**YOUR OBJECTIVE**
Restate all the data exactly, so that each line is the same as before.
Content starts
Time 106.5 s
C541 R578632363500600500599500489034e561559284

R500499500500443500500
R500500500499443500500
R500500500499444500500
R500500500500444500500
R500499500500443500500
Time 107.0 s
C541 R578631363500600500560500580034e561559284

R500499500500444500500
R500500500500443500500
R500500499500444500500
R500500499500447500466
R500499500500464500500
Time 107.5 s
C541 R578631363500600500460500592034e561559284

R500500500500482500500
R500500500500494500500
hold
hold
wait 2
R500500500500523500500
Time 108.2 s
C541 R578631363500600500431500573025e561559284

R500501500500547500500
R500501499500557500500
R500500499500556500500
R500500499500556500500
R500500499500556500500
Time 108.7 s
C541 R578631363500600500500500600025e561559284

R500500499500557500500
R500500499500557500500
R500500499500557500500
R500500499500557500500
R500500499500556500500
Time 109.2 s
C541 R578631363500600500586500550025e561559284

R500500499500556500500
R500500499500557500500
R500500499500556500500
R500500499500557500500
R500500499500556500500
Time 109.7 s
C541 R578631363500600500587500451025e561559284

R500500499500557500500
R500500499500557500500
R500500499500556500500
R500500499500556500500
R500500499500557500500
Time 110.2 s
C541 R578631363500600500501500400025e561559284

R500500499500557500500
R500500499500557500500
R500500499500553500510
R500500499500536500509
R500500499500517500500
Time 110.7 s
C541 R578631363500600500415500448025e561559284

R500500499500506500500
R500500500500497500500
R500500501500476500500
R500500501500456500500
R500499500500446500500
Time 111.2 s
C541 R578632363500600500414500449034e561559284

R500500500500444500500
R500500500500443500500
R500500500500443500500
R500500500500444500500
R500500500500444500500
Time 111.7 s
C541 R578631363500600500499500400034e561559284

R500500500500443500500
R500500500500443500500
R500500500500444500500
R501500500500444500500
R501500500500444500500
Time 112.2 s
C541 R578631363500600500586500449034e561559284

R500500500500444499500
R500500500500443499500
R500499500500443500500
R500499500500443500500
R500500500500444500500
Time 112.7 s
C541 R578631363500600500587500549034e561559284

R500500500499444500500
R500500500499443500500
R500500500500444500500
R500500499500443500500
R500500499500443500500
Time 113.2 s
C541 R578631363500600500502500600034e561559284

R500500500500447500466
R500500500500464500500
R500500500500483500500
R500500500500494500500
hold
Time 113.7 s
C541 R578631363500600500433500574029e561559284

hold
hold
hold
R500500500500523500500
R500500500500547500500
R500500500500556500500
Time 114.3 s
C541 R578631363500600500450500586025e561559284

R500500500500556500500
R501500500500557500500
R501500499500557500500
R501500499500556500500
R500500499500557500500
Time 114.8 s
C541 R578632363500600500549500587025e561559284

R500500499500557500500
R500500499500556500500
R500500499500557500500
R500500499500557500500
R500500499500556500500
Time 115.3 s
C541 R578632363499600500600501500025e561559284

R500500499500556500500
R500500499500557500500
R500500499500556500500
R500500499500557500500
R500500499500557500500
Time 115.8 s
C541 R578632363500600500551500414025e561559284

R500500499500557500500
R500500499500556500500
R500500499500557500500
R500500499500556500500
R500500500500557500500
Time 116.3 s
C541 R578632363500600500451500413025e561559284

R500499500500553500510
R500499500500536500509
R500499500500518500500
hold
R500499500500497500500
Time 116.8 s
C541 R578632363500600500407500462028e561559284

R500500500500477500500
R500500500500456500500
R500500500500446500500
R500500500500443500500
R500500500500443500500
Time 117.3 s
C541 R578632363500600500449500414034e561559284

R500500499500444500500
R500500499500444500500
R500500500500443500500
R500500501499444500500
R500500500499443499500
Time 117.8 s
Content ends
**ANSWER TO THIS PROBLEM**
Time 106.5 s
C541 R578632363500600500599500489034e561559284

R500499500500443500500
R500500500499443500500
R500500500499444500500
R500500500500444500500
R500499500500443500500
Time 107.0 s
C541 R578631363500600500560500580034e561559284

R500499500500444500500
R500500500500443500500
R500500499500444500500
R500500499500447500466
R500499500500464500500
Time 107.5 s
C541 R578631363500600500460500592034e561559284

R500500500500482500500
R500500500500494500500
hold
hold
wait 2
R500500500500523500500
Time 108.2 s
C541 R578631363500600500431500573025e561559284

R500501500500547500500
R500501499500557500500
R500500499500556500500
R500500499500556500500
R500500499500556500500
Time 108.7 s
C541 R578631363500600500500500600025e561559284

R500500499500557500500
R500500499500557500500
R500500499500557500500
R500500499500557500500
R500500499500556500500
Time 109.2 s
C541 R578631363500600500586500550025e561559284

R500500499500556500500
R500500499500557500500
R500500499500556500500
R500500499500557500500
R500500499500556500500
Time 109.7 s
C541 R578631363500600500587500451025e561559284

R500500499500557500500
R500500499500557500500
R500500499500556500500
R500500499500556500500
R500500499500557500500
Time 110.2 s
C541 R578631363500600500501500400025e561559284

R500500499500557500500
R500500499500557500500
R500500499500553500510
R500500499500536500509
R500500499500517500500
Time 110.7 s
C541 R578631363500600500415500448025e561559284

R500500499500506500500
R500500500500497500500
R500500501500476500500
R500500501500456500500
R500499500500446500500
Time 111.2 s
C541 R578632363500600500414500449034e561559284

R500500500500444500500
R500500500500443500500
R500500500500443500500
R500500500500444500500
R500500500500444500500
Time 111.7 s
C541 R578631363500600500499500400034e561559284

R500500500500443500500
R500500500500443500500
R500500500500444500500
R501500500500444500500
R501500500500444500500
Time 112.2 s
C541 R578631363500600500586500449034e561559284

R500500500500444499500
R500500500500443499500
R500499500500443500500
R500499500500443500500
R500500500500444500500
Time 112.7 s
C541 R578631363500600500587500549034e561559284

R500500500499444500500
R500500500499443500500
R500500500500444500500
R500500499500443500500
R500500499500443500500
Time 113.2 s
C541 R578631363500600500502500600034e561559284

R500500500500447500466
R500500500500464500500
R500500500500483500500
R500500500500494500500
hold
Time 113.7 s
C541 R578631363500600500433500574029e561559284

hold
hold
hold
R500500500500523500500
R500500500500547500500
R500500500500556500500
Time 114.3 s
C541 R578631363500600500450500586025e561559284

R500500500500556500500
R501500500500557500500
R501500499500557500500
R501500499500556500500
R500500499500557500500
Time 114.8 s
C541 R578632363500600500549500587025e561559284

R500500499500557500500
R500500499500556500500
R500500499500557500500
R500500499500557500500
R500500499500556500500
Time 115.3 s
C541 R578632363499600500600501500025e561559284

R500500499500556500500
R500500499500557500500
R500500499500556500500
R500500499500557500500
R500500499500557500500
Time 115.8 s
C541 R578632363500600500551500414025e561559284

R500500499500557500500
R500500499500556500500
R500500499500557500500
R500500499500556500500
R500500500500557500500
Time 116.3 s
C541 R578632363500600500451500413025e561559284

R500499500500553500510
R500499500500536500509
R500499500500518500500
hold
R500499500500497500500
Time 116.8 s
C541 R578632363500600500407500462028e561559284

R500500500500477500500
R500500500500456500500
R500500500500446500500
R500500500500443500500
R500500500500443500500
Time 117.3 s
C541 R578632363500600500449500414034e561559284

R500500499500444500500
R500500499500444500500
R500500500500443500500
R500500501499444500500
R500500500499443499500
Time 117.8 s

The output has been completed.